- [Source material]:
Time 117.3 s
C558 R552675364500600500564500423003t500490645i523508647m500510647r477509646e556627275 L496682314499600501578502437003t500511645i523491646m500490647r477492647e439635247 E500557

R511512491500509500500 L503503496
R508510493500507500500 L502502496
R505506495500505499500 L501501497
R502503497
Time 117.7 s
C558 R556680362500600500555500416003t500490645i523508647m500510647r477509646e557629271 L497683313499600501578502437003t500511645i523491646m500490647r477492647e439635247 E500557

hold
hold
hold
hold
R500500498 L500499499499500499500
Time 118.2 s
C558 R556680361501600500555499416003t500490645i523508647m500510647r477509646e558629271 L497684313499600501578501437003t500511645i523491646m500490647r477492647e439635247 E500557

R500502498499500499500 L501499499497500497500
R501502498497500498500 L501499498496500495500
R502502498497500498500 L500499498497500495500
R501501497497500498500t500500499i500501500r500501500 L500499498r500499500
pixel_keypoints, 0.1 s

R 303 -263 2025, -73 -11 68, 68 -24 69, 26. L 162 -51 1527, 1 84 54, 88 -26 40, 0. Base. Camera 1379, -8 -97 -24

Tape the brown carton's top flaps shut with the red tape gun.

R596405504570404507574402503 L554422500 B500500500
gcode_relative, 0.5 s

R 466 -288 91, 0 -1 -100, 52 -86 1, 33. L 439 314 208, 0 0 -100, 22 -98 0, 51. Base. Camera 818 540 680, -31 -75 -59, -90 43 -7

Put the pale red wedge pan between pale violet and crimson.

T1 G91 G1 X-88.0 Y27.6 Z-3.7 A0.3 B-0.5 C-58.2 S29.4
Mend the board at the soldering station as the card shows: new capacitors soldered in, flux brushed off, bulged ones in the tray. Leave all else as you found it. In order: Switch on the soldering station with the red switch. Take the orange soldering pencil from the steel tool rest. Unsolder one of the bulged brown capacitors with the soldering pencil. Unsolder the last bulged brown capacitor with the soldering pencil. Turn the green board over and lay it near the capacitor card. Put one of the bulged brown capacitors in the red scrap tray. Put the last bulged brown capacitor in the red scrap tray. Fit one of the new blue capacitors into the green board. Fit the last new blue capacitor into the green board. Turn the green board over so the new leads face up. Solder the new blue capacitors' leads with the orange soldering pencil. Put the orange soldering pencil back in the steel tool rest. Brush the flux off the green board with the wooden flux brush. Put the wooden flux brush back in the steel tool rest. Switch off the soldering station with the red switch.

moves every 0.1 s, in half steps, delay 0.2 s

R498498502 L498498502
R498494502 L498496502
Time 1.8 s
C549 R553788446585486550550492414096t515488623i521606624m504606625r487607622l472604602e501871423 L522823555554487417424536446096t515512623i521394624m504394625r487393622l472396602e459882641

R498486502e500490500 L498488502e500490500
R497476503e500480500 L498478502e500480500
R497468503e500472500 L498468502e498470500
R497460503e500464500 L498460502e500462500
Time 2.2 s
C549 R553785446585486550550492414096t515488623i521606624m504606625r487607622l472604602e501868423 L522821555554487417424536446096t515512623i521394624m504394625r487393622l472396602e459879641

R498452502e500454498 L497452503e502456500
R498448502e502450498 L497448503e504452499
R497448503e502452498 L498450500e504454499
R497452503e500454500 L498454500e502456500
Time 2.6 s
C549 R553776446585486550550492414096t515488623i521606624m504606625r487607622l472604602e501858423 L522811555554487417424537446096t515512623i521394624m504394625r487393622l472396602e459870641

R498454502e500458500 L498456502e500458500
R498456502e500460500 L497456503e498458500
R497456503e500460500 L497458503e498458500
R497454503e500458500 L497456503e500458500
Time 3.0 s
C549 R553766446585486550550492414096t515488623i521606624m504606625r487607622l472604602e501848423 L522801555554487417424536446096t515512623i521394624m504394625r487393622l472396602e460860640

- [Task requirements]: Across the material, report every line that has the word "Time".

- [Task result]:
Time 117.3 s
Time 117.7 s
Time 118.2 s
Time 1.8 s
Time 2.2 s
Time 2.6 s
Time 3.0 s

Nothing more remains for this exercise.